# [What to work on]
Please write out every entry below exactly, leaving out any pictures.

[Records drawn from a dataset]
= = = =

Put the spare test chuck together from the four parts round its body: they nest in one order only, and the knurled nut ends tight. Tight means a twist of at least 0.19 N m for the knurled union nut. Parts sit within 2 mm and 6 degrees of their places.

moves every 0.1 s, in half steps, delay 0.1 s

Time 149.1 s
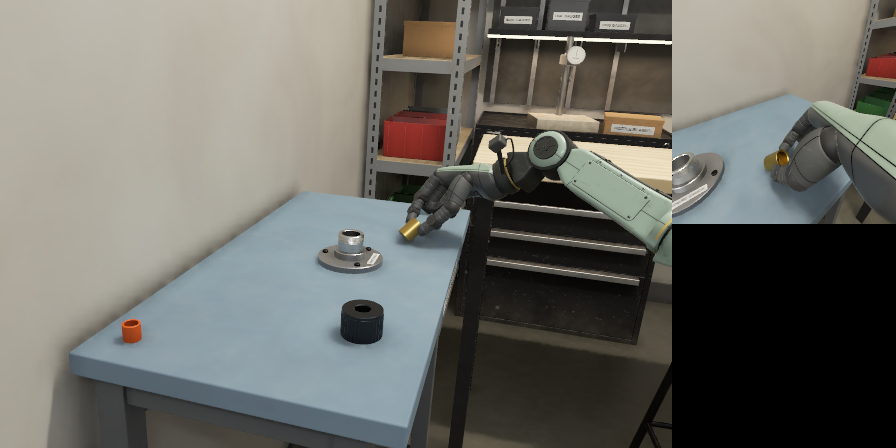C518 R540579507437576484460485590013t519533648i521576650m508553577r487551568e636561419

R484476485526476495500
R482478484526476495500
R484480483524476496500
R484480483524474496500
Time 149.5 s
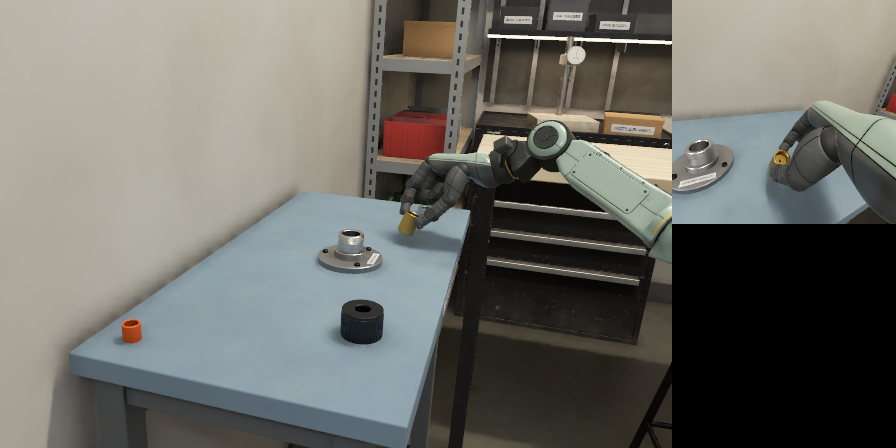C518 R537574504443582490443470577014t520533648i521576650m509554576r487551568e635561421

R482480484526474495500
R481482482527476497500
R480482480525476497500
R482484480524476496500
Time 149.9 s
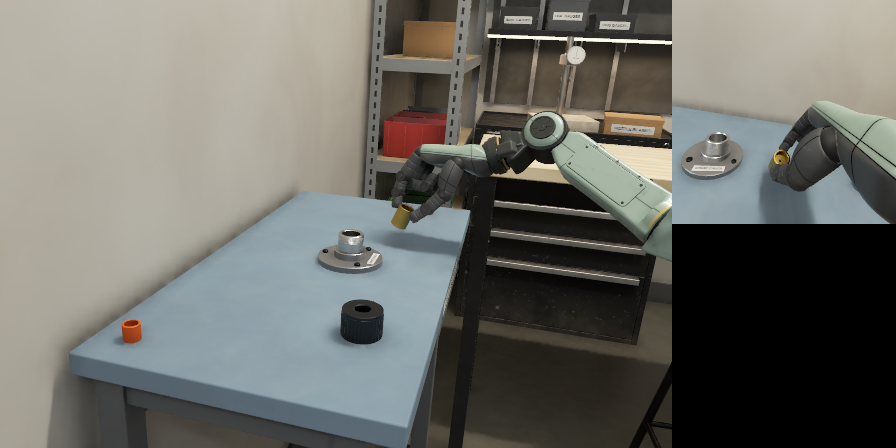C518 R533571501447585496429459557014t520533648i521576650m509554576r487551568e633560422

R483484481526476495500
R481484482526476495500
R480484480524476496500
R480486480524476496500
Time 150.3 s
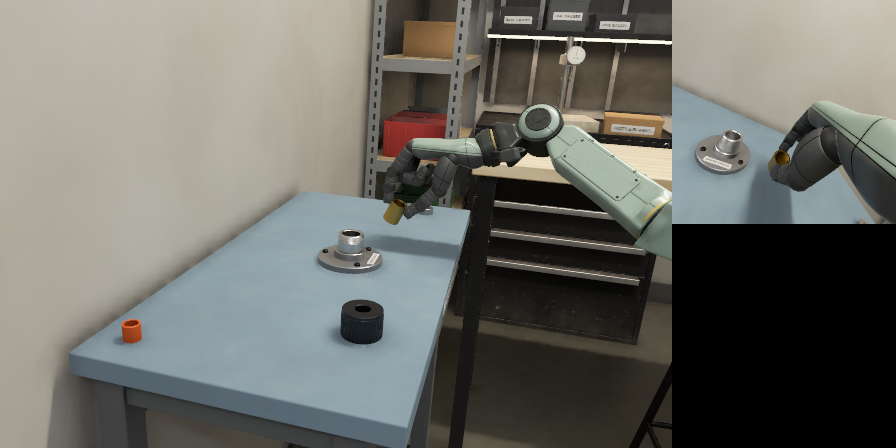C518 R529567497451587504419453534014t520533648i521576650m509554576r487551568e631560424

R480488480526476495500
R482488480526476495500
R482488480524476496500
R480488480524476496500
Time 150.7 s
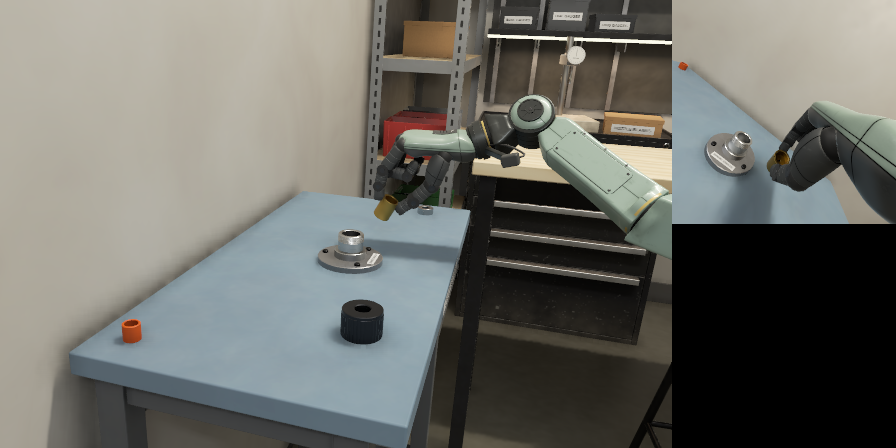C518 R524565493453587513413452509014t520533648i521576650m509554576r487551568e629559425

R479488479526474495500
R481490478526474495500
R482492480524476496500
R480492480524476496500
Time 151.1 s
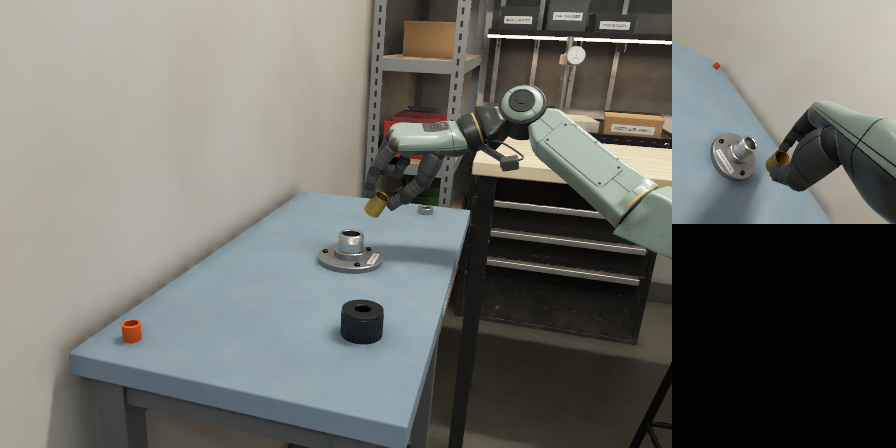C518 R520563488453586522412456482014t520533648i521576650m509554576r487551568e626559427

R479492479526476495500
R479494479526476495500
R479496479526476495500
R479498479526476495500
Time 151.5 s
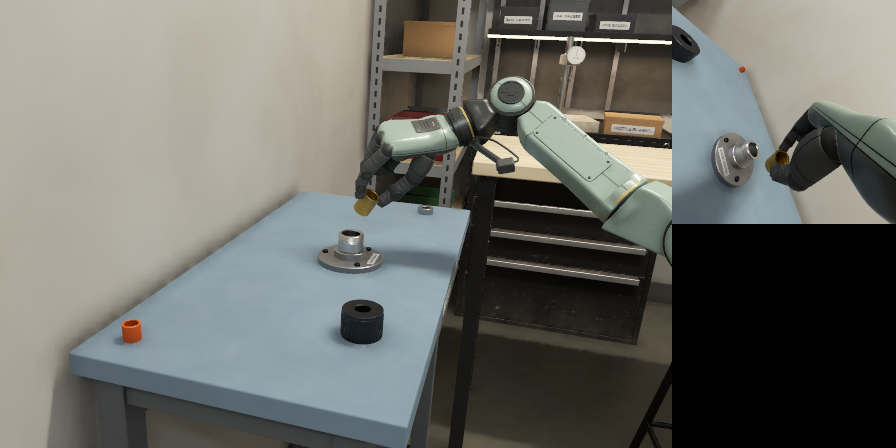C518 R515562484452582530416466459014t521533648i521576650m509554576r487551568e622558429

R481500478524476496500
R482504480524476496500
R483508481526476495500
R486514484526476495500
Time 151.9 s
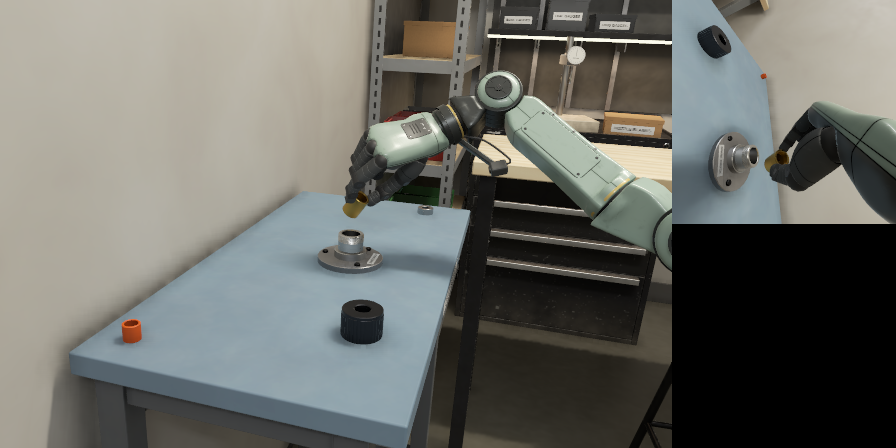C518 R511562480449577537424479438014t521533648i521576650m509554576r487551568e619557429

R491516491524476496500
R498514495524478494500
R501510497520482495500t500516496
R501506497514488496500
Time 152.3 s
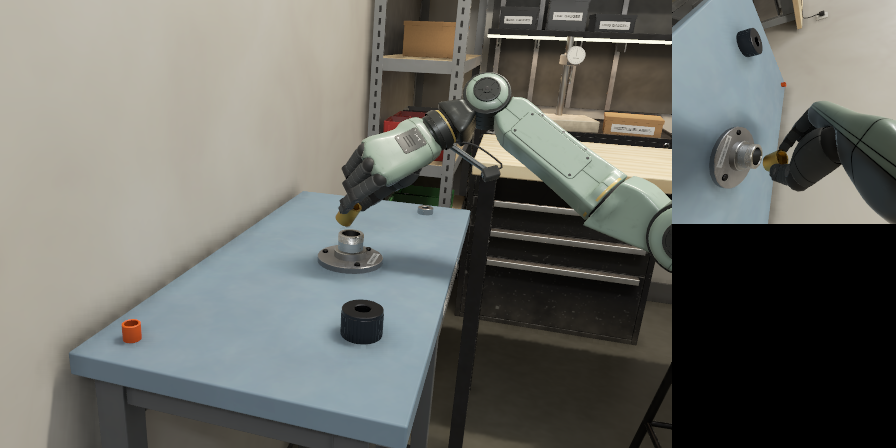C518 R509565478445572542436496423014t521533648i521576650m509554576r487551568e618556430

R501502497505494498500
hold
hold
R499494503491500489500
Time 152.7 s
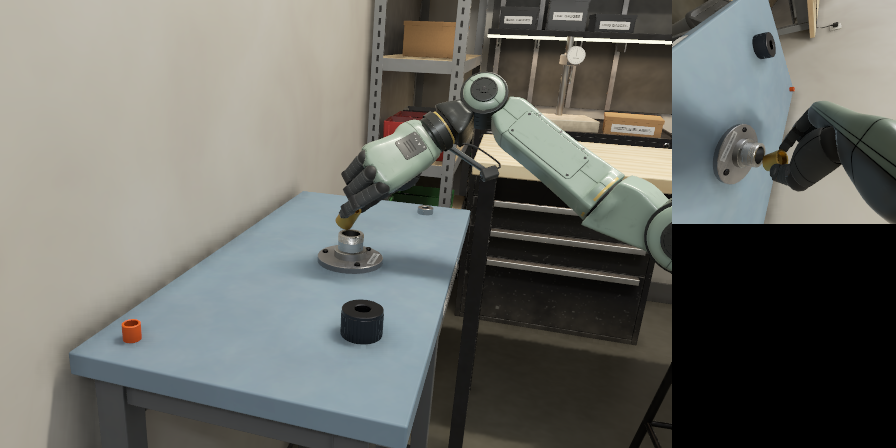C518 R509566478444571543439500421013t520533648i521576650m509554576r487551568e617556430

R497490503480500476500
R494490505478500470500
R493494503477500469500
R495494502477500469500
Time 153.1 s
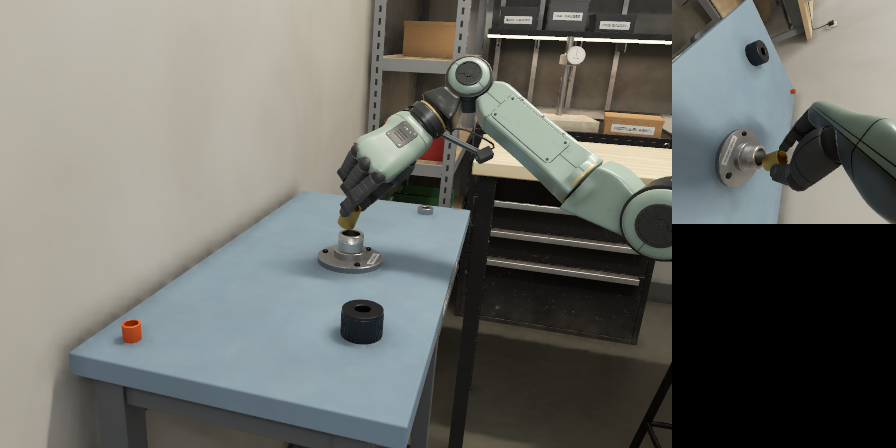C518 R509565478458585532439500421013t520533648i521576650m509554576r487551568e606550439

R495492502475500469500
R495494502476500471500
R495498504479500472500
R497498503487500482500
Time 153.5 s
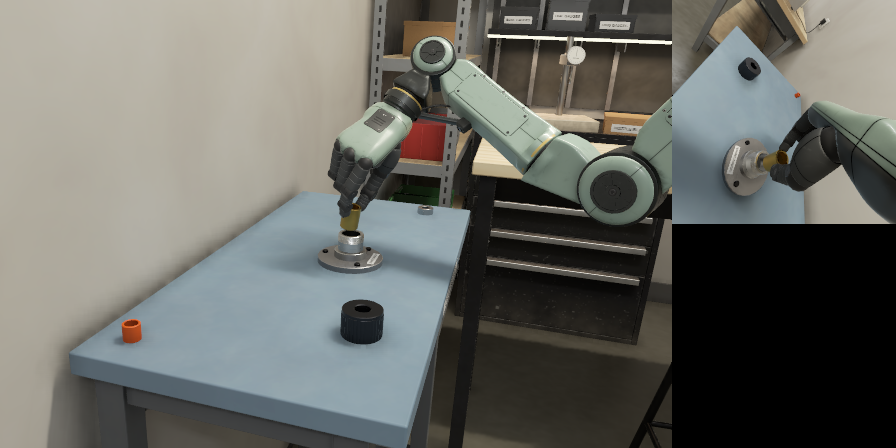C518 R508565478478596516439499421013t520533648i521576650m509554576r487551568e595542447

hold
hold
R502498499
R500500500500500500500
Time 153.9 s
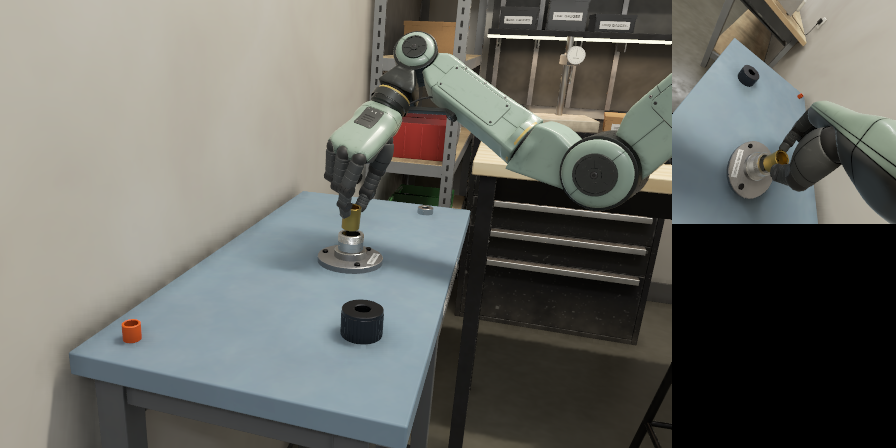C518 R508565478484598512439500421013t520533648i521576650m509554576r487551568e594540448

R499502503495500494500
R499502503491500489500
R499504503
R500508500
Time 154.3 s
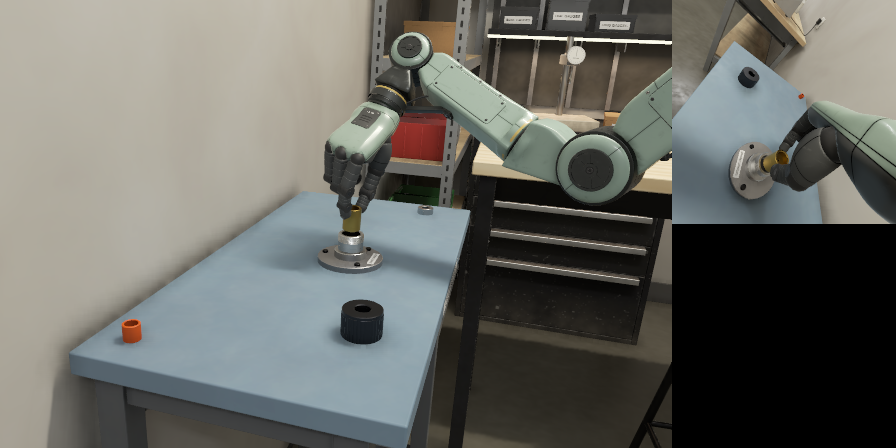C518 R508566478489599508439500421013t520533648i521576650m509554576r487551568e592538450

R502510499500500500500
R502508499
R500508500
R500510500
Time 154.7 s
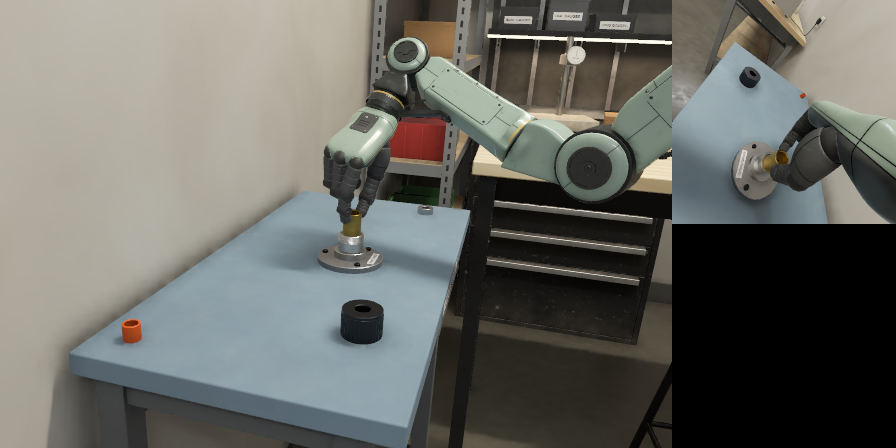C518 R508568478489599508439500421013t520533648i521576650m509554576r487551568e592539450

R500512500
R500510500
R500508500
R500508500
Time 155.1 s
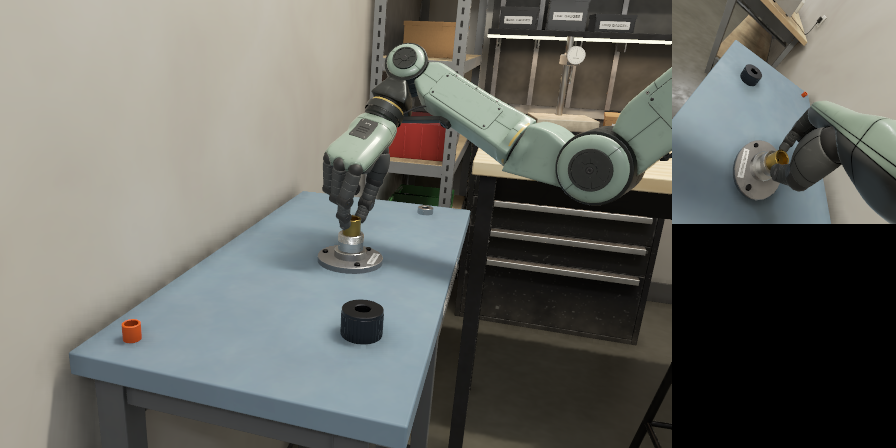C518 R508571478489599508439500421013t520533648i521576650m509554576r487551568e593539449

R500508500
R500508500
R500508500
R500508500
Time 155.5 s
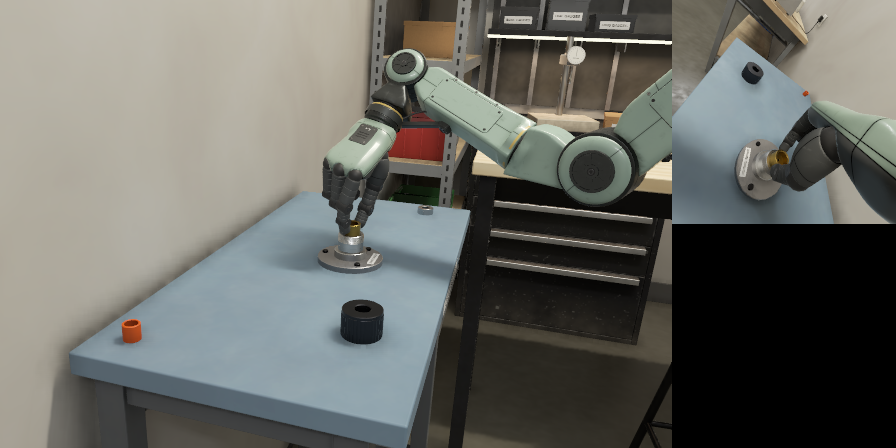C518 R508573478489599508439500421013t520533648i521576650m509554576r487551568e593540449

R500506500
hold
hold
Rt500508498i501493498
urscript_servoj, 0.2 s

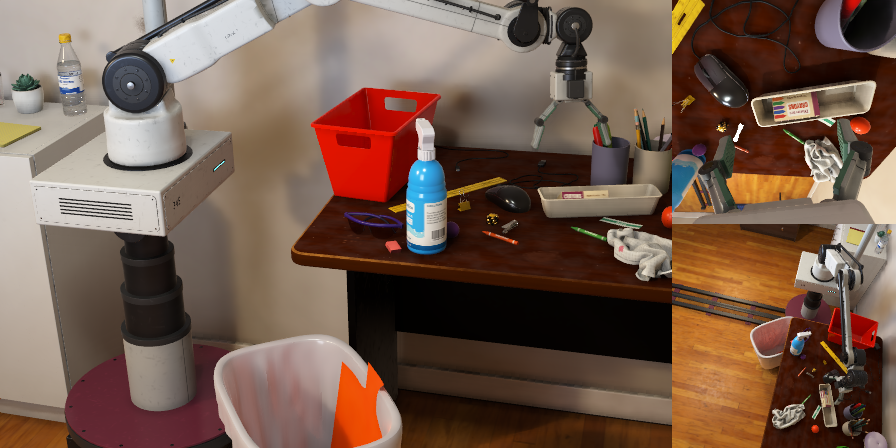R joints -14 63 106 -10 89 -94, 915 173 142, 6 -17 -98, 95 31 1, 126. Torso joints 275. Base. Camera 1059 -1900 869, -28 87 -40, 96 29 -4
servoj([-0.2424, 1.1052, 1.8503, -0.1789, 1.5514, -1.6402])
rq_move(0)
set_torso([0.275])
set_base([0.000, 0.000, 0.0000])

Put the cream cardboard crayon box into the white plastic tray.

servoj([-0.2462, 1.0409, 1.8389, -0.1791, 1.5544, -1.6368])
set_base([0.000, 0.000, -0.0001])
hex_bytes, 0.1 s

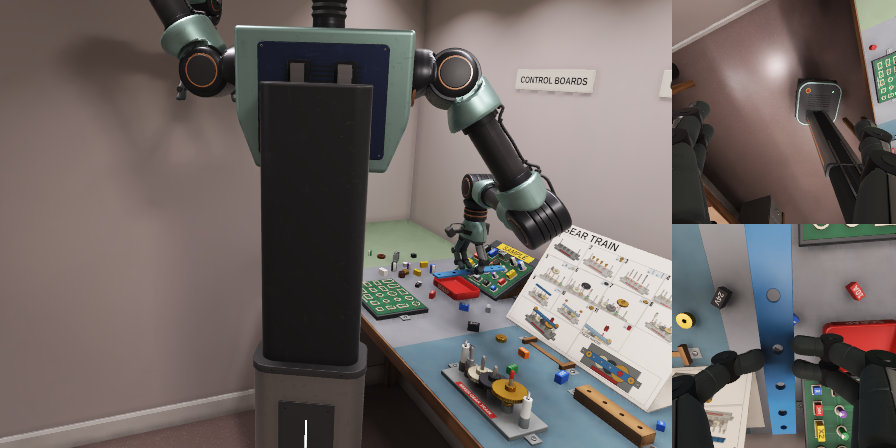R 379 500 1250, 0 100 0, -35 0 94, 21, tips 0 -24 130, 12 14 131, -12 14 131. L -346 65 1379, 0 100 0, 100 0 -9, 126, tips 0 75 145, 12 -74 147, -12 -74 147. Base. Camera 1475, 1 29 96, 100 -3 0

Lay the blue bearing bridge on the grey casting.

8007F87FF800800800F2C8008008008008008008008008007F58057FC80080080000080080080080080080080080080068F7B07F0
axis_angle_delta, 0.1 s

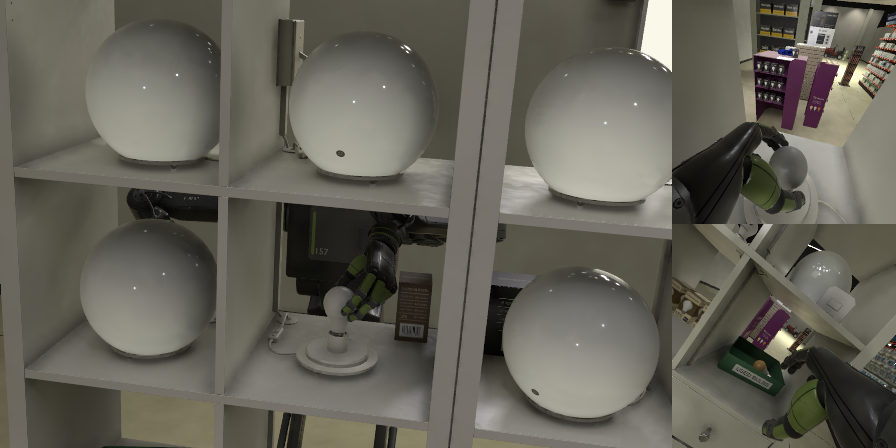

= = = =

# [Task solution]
Put the spare test chuck together from the four parts round its body: they nest in one order only, and the knurled nut ends tight. Tight means a twist of at least 0.19 N m for the knurled union nut. Parts sit within 2 mm and 6 degrees of their places.

moves every 0.1 s, in half steps, delay 0.1 s

Time 149.1 s
C518 R540579507437576484460485590013t519533648i521576650m508553577r487551568e636561419

R484476485526476495500
R482478484526476495500
R484480483524476496500
R484480483524474496500
Time 149.5 s
C518 R537574504443582490443470577014t520533648i521576650m509554576r487551568e635561421

R482480484526474495500
R481482482527476497500
R480482480525476497500
R482484480524476496500
Time 149.9 s
C518 R533571501447585496429459557014t520533648i521576650m509554576r487551568e633560422

R483484481526476495500
R481484482526476495500
R480484480524476496500
R480486480524476496500
Time 150.3 s
C518 R529567497451587504419453534014t520533648i521576650m509554576r487551568e631560424

R480488480526476495500
R482488480526476495500
R482488480524476496500
R480488480524476496500
Time 150.7 s
C518 R524565493453587513413452509014t520533648i521576650m509554576r487551568e629559425

R479488479526474495500
R481490478526474495500
R482492480524476496500
R480492480524476496500
Time 151.1 s
C518 R520563488453586522412456482014t520533648i521576650m509554576r487551568e626559427

R479492479526476495500
R479494479526476495500
R479496479526476495500
R479498479526476495500
Time 151.5 s
C518 R515562484452582530416466459014t521533648i521576650m509554576r487551568e622558429

R481500478524476496500
R482504480524476496500
R483508481526476495500
R486514484526476495500
Time 151.9 s
C518 R511562480449577537424479438014t521533648i521576650m509554576r487551568e619557429

R491516491524476496500
R498514495524478494500
R501510497520482495500t500516496
R501506497514488496500
Time 152.3 s
C518 R509565478445572542436496423014t521533648i521576650m509554576r487551568e618556430

R501502497505494498500
hold
hold
R499494503491500489500
Time 152.7 s
C518 R509566478444571543439500421013t520533648i521576650m509554576r487551568e617556430

R497490503480500476500
R494490505478500470500
R493494503477500469500
R495494502477500469500
Time 153.1 s
C518 R509565478458585532439500421013t520533648i521576650m509554576r487551568e606550439

R495492502475500469500
R495494502476500471500
R495498504479500472500
R497498503487500482500
Time 153.5 s
C518 R508565478478596516439499421013t520533648i521576650m509554576r487551568e595542447

hold
hold
R502498499
R500500500500500500500
Time 153.9 s
C518 R508565478484598512439500421013t520533648i521576650m509554576r487551568e594540448

R499502503495500494500
R499502503491500489500
R499504503
R500508500
Time 154.3 s
C518 R508566478489599508439500421013t520533648i521576650m509554576r487551568e592538450

R502510499500500500500
R502508499
R500508500
R500510500
Time 154.7 s
C518 R508568478489599508439500421013t520533648i521576650m509554576r487551568e592539450

R500512500
R500510500
R500508500
R500508500
Time 155.1 s
C518 R508571478489599508439500421013t520533648i521576650m509554576r487551568e593539449

R500508500
R500508500
R500508500
R500508500
Time 155.5 s
C518 R508573478489599508439500421013t520533648i521576650m509554576r487551568e593540449

R500506500
hold
hold
Rt500508498i501493498
urscript_servoj, 0.2 s

R joints -14 63 106 -10 89 -94, 915 173 142, 6 -17 -98, 95 31 1, 126. Torso joints 275. Base. Camera 1059 -1900 869, -28 87 -40, 96 29 -4
servoj([-0.2424, 1.1052, 1.8503, -0.1789, 1.5514, -1.6402])
rq_move(0)
set_torso([0.275])
set_base([0.000, 0.000, 0.0000])

Put the cream cardboard crayon box into the white plastic tray.

servoj([-0.2462, 1.0409, 1.8389, -0.1791, 1.5544, -1.6368])
set_base([0.000, 0.000, -0.0001])
hex_bytes, 0.1 s

R 379 500 1250, 0 100 0, -35 0 94, 21, tips 0 -24 130, 12 14 131, -12 14 131. L -346 65 1379, 0 100 0, 100 0 -9, 126, tips 0 75 145, 12 -74 147, -12 -74 147. Base. Camera 1475, 1 29 96, 100 -3 0

Lay the blue bearing bridge on the grey casting.

8007F87FF800800800F2C8008008008008008008008008007F58057FC80080080000080080080080080080080080080068F7B07F0
axis_angle_delta, 0.1 s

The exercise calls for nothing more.